Re: Abstract Syntax Trees



Oyvind Teig <Oyvind.Teig@xxxxxxxxxxxx>  says,

> I have read the "Java Security" book by McGraw and Felten.
>
> On page 124 they argue that the Java to bytecode translation
> would have been safer had it been done with Abstract Syntax
> Trees (AST).
>
> 1. AST will "replace the need for global dataflow analysis",
> 2. AST also has the "same semantics as the source language
>    they represent."
>
> I gather that SPOC uses AST to translate from Occam to C,
> so this triggered my interest. Does KROC use ASTs?
>
> Does anybody have time to explain a little about ASTs,
> or point me to a somewhat top-level description - and
> perhaps describe point 1 and 2 above?

Abstract Syntax Tree(AST) is the hierarchical representation of
the semantic features of a program based on its abstract syntax.
Abstract syntax deals with only the semantic entities, unlike
the concrete syntax which also describes what kind syntactic
symbols will be used to describe the semantic features.

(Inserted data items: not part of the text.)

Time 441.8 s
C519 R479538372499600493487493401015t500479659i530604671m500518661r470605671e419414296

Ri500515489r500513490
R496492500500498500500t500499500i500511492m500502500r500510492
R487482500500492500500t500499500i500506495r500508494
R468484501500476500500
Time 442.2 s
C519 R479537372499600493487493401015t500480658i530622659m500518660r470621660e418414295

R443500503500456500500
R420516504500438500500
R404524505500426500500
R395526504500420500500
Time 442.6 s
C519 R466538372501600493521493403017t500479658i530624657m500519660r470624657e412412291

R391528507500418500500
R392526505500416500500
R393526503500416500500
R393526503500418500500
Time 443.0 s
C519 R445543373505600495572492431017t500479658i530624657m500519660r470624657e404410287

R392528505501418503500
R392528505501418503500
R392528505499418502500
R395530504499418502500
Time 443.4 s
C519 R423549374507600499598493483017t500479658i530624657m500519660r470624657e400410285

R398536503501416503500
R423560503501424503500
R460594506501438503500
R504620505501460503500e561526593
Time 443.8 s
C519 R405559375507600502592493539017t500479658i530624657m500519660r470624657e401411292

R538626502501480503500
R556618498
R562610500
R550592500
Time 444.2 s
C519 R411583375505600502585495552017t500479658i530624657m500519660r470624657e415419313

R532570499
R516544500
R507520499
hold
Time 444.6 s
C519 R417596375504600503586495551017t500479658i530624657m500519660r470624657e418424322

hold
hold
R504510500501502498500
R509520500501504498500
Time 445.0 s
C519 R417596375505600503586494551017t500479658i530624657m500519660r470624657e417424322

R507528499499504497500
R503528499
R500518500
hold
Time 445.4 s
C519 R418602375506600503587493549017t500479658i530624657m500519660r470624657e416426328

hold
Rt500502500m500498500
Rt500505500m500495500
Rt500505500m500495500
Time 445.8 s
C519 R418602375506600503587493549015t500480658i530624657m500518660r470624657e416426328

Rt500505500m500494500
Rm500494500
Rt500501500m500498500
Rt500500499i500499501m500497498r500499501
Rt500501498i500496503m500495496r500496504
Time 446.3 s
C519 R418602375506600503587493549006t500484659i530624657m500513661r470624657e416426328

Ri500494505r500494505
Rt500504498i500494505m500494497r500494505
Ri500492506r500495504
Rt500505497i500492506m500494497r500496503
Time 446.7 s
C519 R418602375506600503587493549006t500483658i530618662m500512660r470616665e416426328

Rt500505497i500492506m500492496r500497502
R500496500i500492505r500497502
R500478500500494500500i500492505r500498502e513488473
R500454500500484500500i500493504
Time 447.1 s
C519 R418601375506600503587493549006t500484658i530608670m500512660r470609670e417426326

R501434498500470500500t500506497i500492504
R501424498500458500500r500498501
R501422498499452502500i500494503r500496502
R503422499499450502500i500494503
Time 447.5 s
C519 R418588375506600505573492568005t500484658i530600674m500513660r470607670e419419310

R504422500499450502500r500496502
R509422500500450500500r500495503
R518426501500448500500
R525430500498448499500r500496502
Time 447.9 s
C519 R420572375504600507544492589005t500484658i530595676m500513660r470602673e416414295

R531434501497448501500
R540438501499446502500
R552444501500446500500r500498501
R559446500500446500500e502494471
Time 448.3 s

For example, to assign the variable 'a' with the value 5,
the concrete syntax should tell you whether you have to write
	a = 5		 /*  as in C   */
  OR
    	a := 5		 --  as in occam

The abstract syntax defines only what you do rather than how you do.
Therefore the same abstract syntax may be used for both of the above
assignments. They may be represented in an AST as follows:

		 ASSIGN

		 /    \
		a	5

A typical tree based on the concrete syntax would be:

                  ASSIGN		    ( great fun :)
		/   |	 \
              VAR  OP	EXPRESSION
              /	    |	   \
      IDENTIFIER    |	    LITERAL
            /	    |		\
           a	    =		5

As you see, the AST is the reduced tree from the parse tree where all
the intermediate nodes are eliminated.

Traversing the AST is like browsing through the program. You can
deduct a level of abstract meaning depending on the level of branching
you are standing.

Yes, AST has the "same semantics as the source language they represent."
This is an advantage over the byte-code so that you can quickly establish
the intention of the program at every level. With the byte-code
the purpose of security test would be rather limited to	 whether each
piece of instructions may do harm or not.
In both cases, I am not sure that you can 100% verify for the security.

One drawback is that, the file containing the AST of a program may be
several times larger in size when compared to the size its byte-code.

I can see a another advantage, though it may be a backfire for the
popularity of Java. Who needs Java as long as you end up with an AST
similar to the one which can be produced for a Java program?
You can use your favourite language to describe the same thing,
and the AST will be the common language.  Let everyone program
in their own language in a distributed programming environment all
around the Web and ASTs will be our interpreters to convey our
intentions.

Cheers,
Vedat
--
Vedat Demiralp
Computing Lab.,	  University of Kent,  Canterbury CT2 7NF,   UK
Tel: 44-(0)1227-827684		Fax:  44-(0)1227-762 811
---------------------------------------------------------------